The partners similarly incurred heavy losses in their two large hydropathic developments: Dunblane, where the company was formed in 1874, and Craiglockhart, a by-product of the Craiglockhart Estates Company, formed in 1877. At Callander, where they acted as consultants to the Stirling architect and civil engineer Francis Mackison in 1878-80, they were careful to avoid subscribing any capital. All three hydropathics failed in 1884 and were sold to hoteliers: the only one to survive was Shandon where the capital cost had been kept low by buying the existing mansion by John Thomas Rochead for a fraction of its original cost.
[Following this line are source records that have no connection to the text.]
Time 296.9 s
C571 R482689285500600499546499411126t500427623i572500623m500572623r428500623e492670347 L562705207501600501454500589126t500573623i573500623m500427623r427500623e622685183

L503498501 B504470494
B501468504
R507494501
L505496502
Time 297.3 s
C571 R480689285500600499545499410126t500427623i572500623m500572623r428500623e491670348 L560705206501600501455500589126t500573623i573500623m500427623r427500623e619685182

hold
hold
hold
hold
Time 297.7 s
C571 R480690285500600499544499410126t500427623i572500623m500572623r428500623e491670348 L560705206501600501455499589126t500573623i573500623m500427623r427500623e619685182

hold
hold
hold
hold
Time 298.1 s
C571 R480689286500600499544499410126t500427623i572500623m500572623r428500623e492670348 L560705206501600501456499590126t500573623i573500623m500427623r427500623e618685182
In 1878 the Peddie & Kinnear practice briefly became Peddie, Kinnear & Peddie following the return to the office of Peddie's son John More Dick Peddie (born 1853), who had served a short apprenticeship with his father before seeking experience in the office of George Gilbert Scott and had subsequently returned to his father's firm as assistant in 1875 after a grand tour. After his return the practice's church work took on an English Gothic rather than the continental Romanesque which had characterised his father's. When John More Dick Peddie became a partner the practice was also joined by Peddie's fifth son Walter Lockhart Dick Peddie, born in Edinburgh on 7 November 1865 and educated at Fettes College. He may have been less academically minded than Peddie's other sons: he did not go to Elberfeld and of all Peddie's sons he was the only one not to go to university, signing drawings at the early age of fourteen.

In 1879 Peddie withdrew from the practice at the age of fifty-five, his stated intention being to enter politics, although the real reason was at least as much concerned with repairing his family fortunes and providing for his unmarried sisters and daughters by becoming a fund manager. He did not become a retired Academician, thereby blocking the election of both Kinnear and his son, and retained his membership by exhibiting old projects.

After the elder Peddie's withdrawal from the partnership Kinnear became senior partner and the practice took the title of Kinnear & Peddie. Kinnear initially tended to retain the larger public and commercial commissions: or at least that is what contemporary references seem to suggest in relation to Longmore Hospital and Craiglockhart Hydropathic, the Germanic classicism of which is a simplified continuation of the elder Peddie's Alexander Thomson-inspired work of the 1870s. The more ambitious country houses, particularly Drygrange, also followed well-tried Kinnear formulae but John More Dick Peddie and the younger members of staff must have done much of the detailing which had become more academically neo-Jacobean with Aesthetic Movement influences.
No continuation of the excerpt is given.